草刈民代(Tamiyo Kusakari)
牧阿佐美バレエ団の主要バレリーナとして活躍。2009年4月、「Esprit~ローラン・プティの世界」をプロデュース。国内11都市、14公演を行いバレリーナとしての幕を閉じる。日本のバレエを一般に広めることに大きく貢献した。女優としては96年には映画「Shall we ダンス?」(周防正行監督)に主演し、数々の賞を受賞。2010年のNHKの大河ドラマ「龍馬伝」にてテレビドラマ初出演。
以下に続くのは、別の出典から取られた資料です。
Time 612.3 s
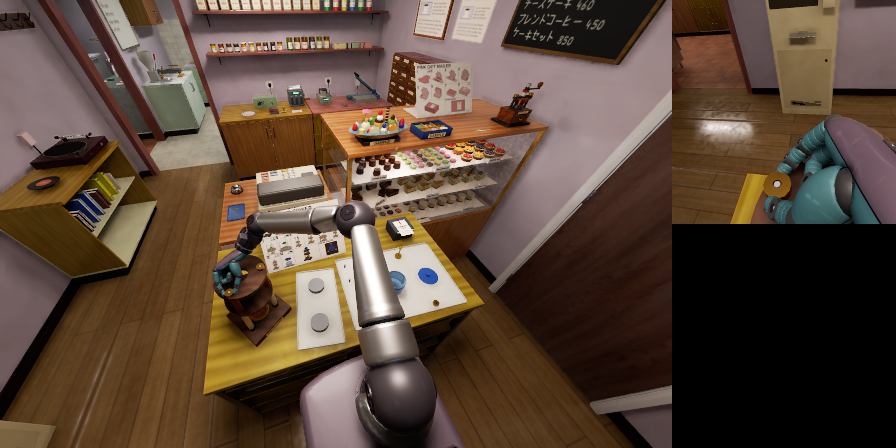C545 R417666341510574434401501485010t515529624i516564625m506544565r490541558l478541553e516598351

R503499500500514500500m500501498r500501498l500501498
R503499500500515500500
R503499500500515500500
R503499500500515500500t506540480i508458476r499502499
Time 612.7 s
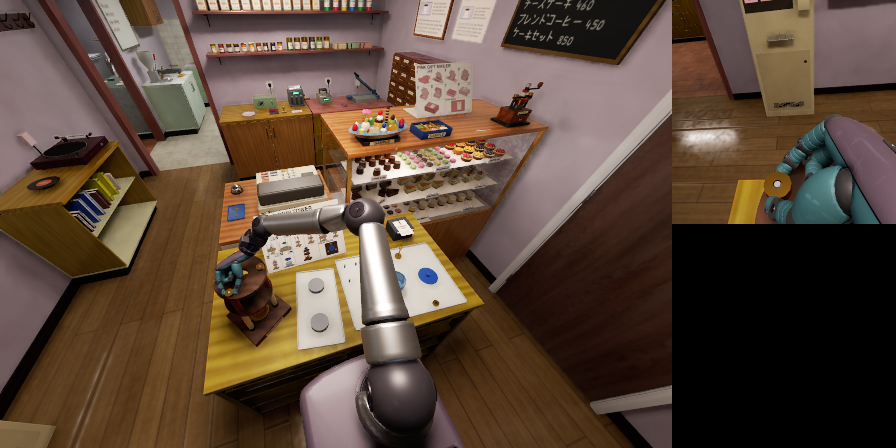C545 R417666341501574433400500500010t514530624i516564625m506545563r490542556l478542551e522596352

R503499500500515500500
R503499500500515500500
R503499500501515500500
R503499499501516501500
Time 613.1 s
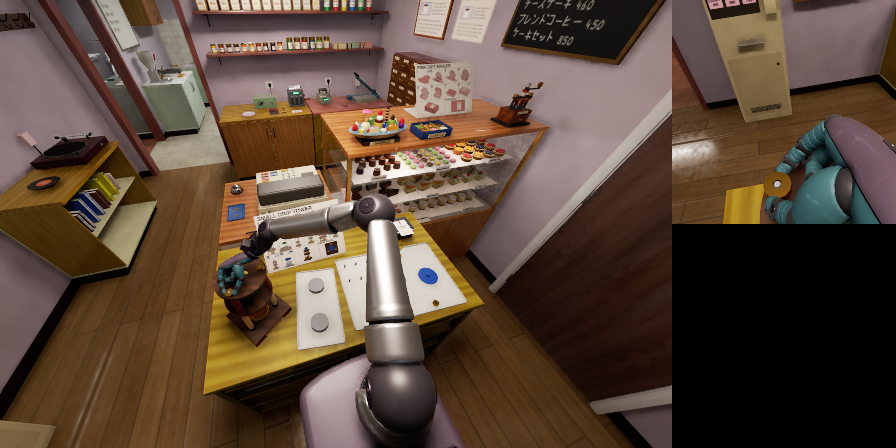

2011年、主演バレエ映画「ダンシング・チャップリン」(周防正行監督)が公開。2012年、映画「終の信託」(周防正行監督)に主演し、第36回日本アカデミー賞優秀主演女優賞を受賞。今後も様々な分野での活動が期待される。

 


EVENT INFORMATION

キエフ・バレエ支援チャリティーBALLET GALA in TOKYO
2022年7月5日(火)東京・太子堂 昭和女子大学 人見記念講堂
開演:18:30(20:30終演予定)
来場者全員無料(全席指定・特製プログラム付)
※入場にはチケットが必要です。チケットの申込みをご確認ください
※入場者の皆様には5000円以上の募金をお願いします。(学生の方は除きます)募金全額をキエフ・バレエ団に寄付させていただきます

芸術監督:草刈民代
指揮:井田勝大
管弦楽:シアターオーケストラトーキョー
出演:
アンナ・ムロムツェワ(キエフ・バレエ)
佐久間奈緒(元バーミンガム・ロイヤル・バレエ)
加治屋百合子(ヒューストン・バレエ)
青山季可(牧阿佐美バレヱ団)
佐々晴香(スウェーデン王立バレエ)
藤井彩嘉(チェコ国立バレエ)
佐藤碧(マーサ・グラハム・ダンス・カンパニー)
芝本梨花子(デンマーク王立バレエ)
大谷遥陽(イングリッシュ・ナショナル・バレエ)
中野伶美(ルーマニア・シビウ劇場バレエ)
ニキータ・スハルコフ(キエフ・バレエ)
平野亮一(英国ロイヤル・バレエ)
厚地康雄(元バーミンガム・ロイヤル・バレエ)
菊地研(牧阿佐美バレヱ団)
松井学郎(ノルウェー国立バレエ)
江部直哉(カナダ国立バレエ)
猿橋賢(イングリッシュ・ナショナル・バレエ)
福田昂平(元ノヴォシビルスク・バレエ)
二山治雄(元パリ・オペラ座バレエ短期契約)
水井駿介(牧阿佐美バレヱ団)

上演作品:
「デューク・エリントン・バレエ」The Opener(ローラン・プティ)
「海賊」より
「バラの精」
「And... Carolyn.」(アラン・ルシアン・オイエン)
「Deep Song」(マーサ・グラハム)
「ノートルダム・ド・パリ」(ローラン・プティ)
「ジゼル」アダージョ
「小さな死」(イリ・キリアン)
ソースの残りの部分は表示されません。